Suddenly Janice felt that she could echo that desire herself. Ethically
two wrongs do not make a right; but it is human nature to see the direct
way to the end and wish for it, not always regarding ethical
considerations. Janice became at that moment converted to the cause of
making Polktown a dry spot again on the State map.
"My dear!" she said, with her arm about the tangle-haired little Sophie,
"I am sorry for--for your father. Maybe we can all help him to stop
drinking. I--I hope he doesn't abuse you."
"He's awful good when he's sober," repeated the little thing, wistfully.
"But he ain't been sober much lately."
"How many are there of you, Sophie?"

"There's ma and me and Johnny and Eddie and the baby. We ain't
named the baby.
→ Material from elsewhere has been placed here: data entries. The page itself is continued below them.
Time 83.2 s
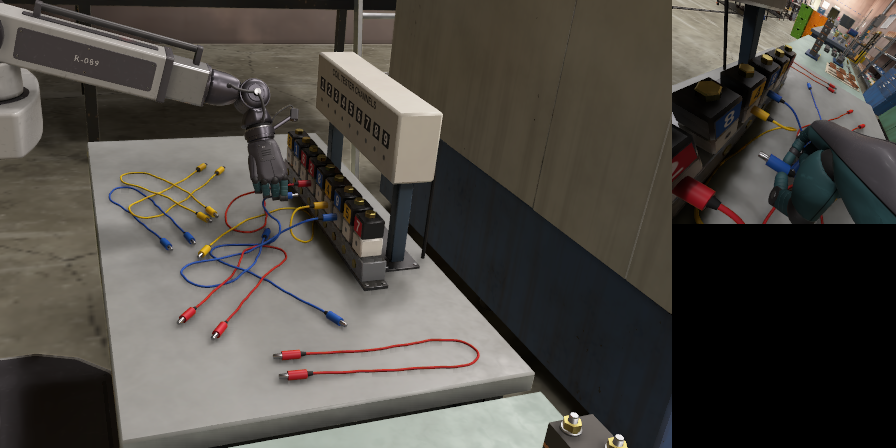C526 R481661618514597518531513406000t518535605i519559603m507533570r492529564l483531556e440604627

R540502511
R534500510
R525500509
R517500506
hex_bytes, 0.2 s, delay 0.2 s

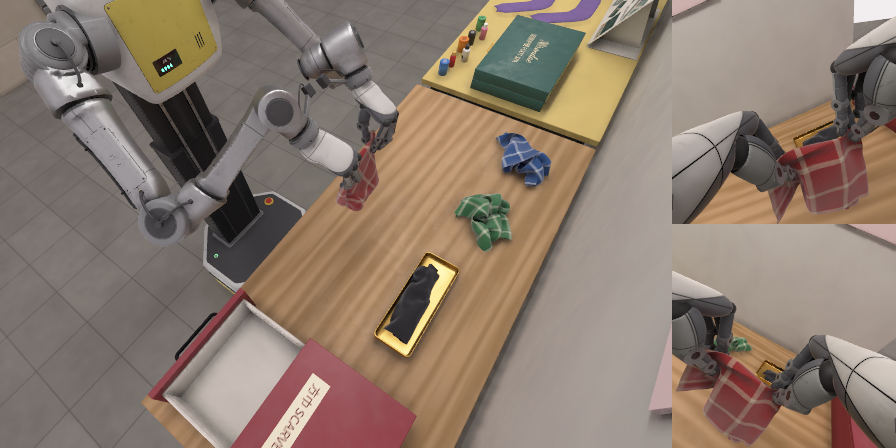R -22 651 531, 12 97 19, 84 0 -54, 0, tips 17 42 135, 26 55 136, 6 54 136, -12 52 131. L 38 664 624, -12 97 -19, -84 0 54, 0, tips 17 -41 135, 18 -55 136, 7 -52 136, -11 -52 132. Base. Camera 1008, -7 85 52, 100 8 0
Ma says she ain't sure we'll raise her and 'twould be no
use namin' her if she ain't going to be raised, would it?"
"No-o--perhaps not," admitted Janice, rather startled by this philosophy.
"Don't you have the doctor for her?"
"Once. But it costs money. And ma's so busy she can't drag clean up
the hill to Doc Poole's office very often. And then--well, there ain't
been much money since pop come out of the woods this Spring."
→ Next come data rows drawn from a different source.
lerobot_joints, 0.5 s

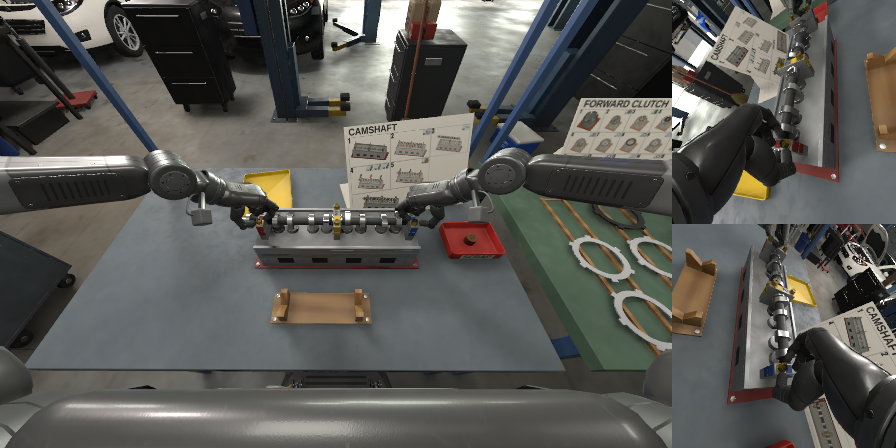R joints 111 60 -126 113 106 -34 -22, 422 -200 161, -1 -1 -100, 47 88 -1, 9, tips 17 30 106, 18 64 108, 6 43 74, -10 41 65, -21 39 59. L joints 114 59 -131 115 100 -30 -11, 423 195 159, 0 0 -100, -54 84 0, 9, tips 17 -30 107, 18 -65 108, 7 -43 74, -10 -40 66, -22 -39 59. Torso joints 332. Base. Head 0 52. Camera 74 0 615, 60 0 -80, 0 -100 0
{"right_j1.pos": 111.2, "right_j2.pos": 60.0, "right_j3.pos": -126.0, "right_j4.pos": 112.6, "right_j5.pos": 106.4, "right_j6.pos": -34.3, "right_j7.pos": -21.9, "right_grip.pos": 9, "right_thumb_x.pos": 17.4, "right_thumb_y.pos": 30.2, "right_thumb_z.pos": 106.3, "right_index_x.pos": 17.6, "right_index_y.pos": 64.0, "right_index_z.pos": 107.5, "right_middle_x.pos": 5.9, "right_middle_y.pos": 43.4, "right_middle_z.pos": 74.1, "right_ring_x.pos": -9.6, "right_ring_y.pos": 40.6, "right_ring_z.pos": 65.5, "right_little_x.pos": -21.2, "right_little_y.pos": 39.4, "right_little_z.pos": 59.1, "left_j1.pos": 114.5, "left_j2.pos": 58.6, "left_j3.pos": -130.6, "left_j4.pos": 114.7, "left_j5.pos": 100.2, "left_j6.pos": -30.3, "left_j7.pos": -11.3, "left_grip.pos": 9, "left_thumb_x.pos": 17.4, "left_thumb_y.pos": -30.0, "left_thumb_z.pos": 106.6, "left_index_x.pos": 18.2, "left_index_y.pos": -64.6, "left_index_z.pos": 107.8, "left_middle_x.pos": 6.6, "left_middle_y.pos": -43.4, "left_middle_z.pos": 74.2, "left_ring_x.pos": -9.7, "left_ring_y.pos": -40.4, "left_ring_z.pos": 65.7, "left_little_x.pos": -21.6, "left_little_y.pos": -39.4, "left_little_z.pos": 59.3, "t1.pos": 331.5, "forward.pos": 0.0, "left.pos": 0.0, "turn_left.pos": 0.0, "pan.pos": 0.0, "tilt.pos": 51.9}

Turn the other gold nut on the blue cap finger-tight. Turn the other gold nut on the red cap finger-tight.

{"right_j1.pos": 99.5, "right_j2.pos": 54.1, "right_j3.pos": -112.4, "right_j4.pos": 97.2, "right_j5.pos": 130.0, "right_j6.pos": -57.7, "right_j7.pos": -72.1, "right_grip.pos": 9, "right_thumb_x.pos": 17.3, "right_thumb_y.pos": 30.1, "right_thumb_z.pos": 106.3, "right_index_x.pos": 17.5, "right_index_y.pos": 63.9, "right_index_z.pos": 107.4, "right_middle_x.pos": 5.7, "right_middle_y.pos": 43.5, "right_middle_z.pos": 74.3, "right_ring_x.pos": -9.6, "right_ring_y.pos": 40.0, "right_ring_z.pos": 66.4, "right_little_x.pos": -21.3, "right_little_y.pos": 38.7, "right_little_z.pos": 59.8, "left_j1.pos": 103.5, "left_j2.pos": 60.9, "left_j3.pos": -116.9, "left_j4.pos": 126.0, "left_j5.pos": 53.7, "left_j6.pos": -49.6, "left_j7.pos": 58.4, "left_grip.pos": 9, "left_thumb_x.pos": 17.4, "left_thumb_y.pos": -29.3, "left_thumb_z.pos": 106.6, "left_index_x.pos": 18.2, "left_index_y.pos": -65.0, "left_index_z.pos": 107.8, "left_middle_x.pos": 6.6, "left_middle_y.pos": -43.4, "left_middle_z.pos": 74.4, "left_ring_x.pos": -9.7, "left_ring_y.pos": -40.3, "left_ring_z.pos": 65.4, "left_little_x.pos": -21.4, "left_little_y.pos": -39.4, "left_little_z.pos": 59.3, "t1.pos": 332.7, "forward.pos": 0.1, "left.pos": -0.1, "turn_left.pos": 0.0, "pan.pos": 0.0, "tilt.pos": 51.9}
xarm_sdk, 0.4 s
Her old-fashioned talk gave Janice a pretty clear insight into the
condition of affairs at the Narnay house. She asked the child where she
lived and learned the locality (down near the shore of Pine Cove) and
how to get to it. She made a mental note of this for a future visit to the
place.
"Here's another dime, Sophie," she said, finding the cleanest spot on the
little girl's cheek to kiss. "Your father's out of sight now, and you can
run along to the store and get the meal."
"You're a good 'un, Miss," declared Sophie, nodding. "Come and see
the baby. She's awful pretty, but ma says she's rickety. Good-bye."
The little girl was away like the wind, her broken shoes clattering over
the flagstones. Janice looked after her and sighed. There seemed a
sudden weight pressing upon her mind. The sunshine was dimmed; the
sweet odors of Spring lost their spice in her nostrils. Instead of strolling
down to the dock as she had intended, she turned about and, with
lagging step, took her homeward way.
The sight of this child's trouble, the thought of Narnay's weakness and
what it meant to his unfortunate family, brought to mind with crushing
force Janice's own trouble. And this personal trouble was from afar.
Amid the kaleidoscopic changes in Mexican affairs, Janice's father had
been laboring for three years and more to hold together the mining
properties conceded to him and his fellow-stockholders by the

administration of Porfirio Diaz. In the battle-ridden State of Chihuahua
Mr. Broxton Day was held a virtual prisoner, by first one warring
faction and then another.
At one time, being friendly with a certain chief of the belligerents, Mr.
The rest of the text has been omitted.